Alterações oftalmológicas acometem até 2% dos pacientes, manifestando-se na forma de estrias angióides, levando à baixa severa de acuidade visual e até mesmo à perda da visão central. Além disso, ceratocone, epicanto,miopia elevada, descolamento de retina, glaucoma, esclera azulada e subluxação de cristalino são patologias freqüentemente associadas (KANSKI, 2004). O ceratoglobo, uma doença rara em que aprotusão corneana é global, está fortemente associado ao subtipo VI (CHAMON; PORFÍRIO, 2006).
Complicações obstétricas podem ser observadas em portadoras de EDS. Portanto, um pré-natal adequado é imperioso, bem como um planejamento familiar. Rotura ou inversão uterina, rotura prematura de membranas ovulares com conseguinte parto prematuro, lacerações de canal de parto ou sangramentos uterinos são passíveis de ocorrer e raramente levam a suspeita diagnóstica pelo obstetra, por isso não se sabe a real incidência de tais complicações (NOMURA, SURITA,PARPINELLI, 2003).

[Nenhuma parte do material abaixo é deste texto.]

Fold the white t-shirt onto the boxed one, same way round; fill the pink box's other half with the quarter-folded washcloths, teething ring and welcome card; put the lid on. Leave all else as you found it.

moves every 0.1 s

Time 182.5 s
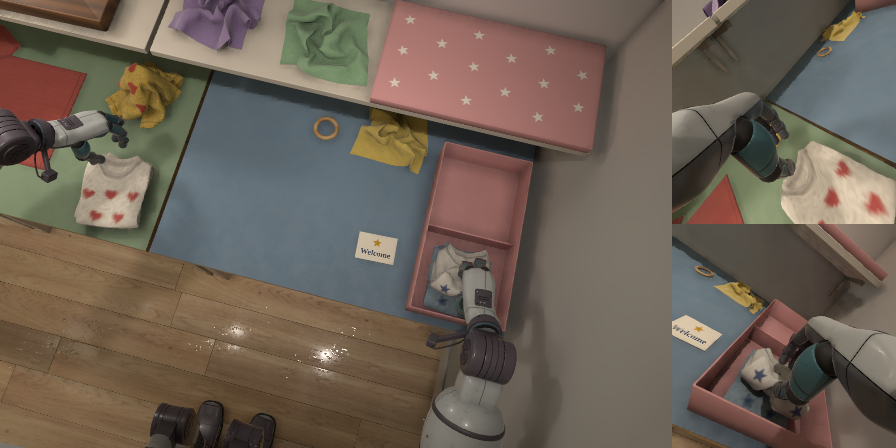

Quadro 1: Classificaçao de Ehlers Danlos
Tipos | TIPO CLÁSSICO | TIPO HIPERMOBILIDADE |
Herança | Autossómica dominante ( AD) | Autossómica dominante ( AD) |
Nomenclatura Prévia | Tipo I, Tipo II | Tipo III |
Critérios Maiores | Hiperextensibilidade cutânea, cicatrizes atróficas, hipermobilidade articular | Pele (fina, macia, aveludada), hipermobilidade articular |
Critérios Menores | Pele fina, facilidade de sofrer traumatismos, pseudo-tumores moluscóides, hipotonia muscular, complicações pós-operatórias (hérnia), história familiar positiva de fragilidade tecidual: hérnia ou prolapso. | Luxações recorrentes, artralgias crônicas e/ou dor em membros, história familiar positiva. |
Tipos | VASCULAR | CIFOESCOLIÓTICO |
Herança | Autossómica dominante ( AD) | Autossômico Recessivo (AR)) |
Nomenclatura Prévia | Tipo IV | Tipo VI Deficiência de lisil-hidroxilase |
Critérios Maiores | Pele fina e transparente, fragilidade arterial/ intestinal ou ruptura, traumatismos extensos, face característica | Frouxidão ligamentar, hipotonia severa ao nascimento, escoliose, fragilidade progressiva de esclera ou ruptura de globo ocular |
Critérios Menores | Acrogeria (envelhecimento precoce), hipermobilidade de pequenas articulações, ruptura muscular/ tendínea, pé-plano, varizes precoces, fístula de seio carotídeo-cavernoso, pneumotórax, recessão gengival, história familiar positiva, história de morte súbita. | Fragilidade tecidual, facilidade em traumatismos, ruptura arterial, microcórnea, osteopenia, história familiar positiva. |
Tipos | ARTROCALASIA | DERMATOPARAXIS |
Herança | Autossómica dominante ( AD) | Autossômico Recessivo (AR)) |
Nomenclatura Prévia | Tipo VII A, B | Tipo VII C |
Critérios Maiores | Luxação congênita de quadril, hipermobilidade articular severa, subluxações freqüentes | Fragilidade cutânea severa, pele flácida e redundante |
Critérios Menores | Hiperextensibilidade cutânea, fragilidade tecidual com cicatrizes atróficas, hipotonia muscular, facilidade de traumatismos, cifoescoliose, osteopenia leve. | Pele fina, facilidade em traumatismos, ruptura prematura de membranas ovulares, hérnias (umbilicais e inguinais) |
Fonte: Beighton et al. (1998)
O diagnóstico de SED é baseado fundamentalmente nos achados clínicos e história familiar.A análise molecular pode evidenciar mutações específicas de genes da síntese de colágeno, especialmente nos subtipos vascular, dermatosparaxis e artrocalásia, onde serão evidenciadas alterações nas moléculas de colágenos em culturas de fibroblastos cutâneos, auxiliando no aconselhamento genético, mas não sendo realizado como rotina diagnóstica. O subtipo cifoescoliótico pode ainda ser identificado por meio de análise urinária (piridolina).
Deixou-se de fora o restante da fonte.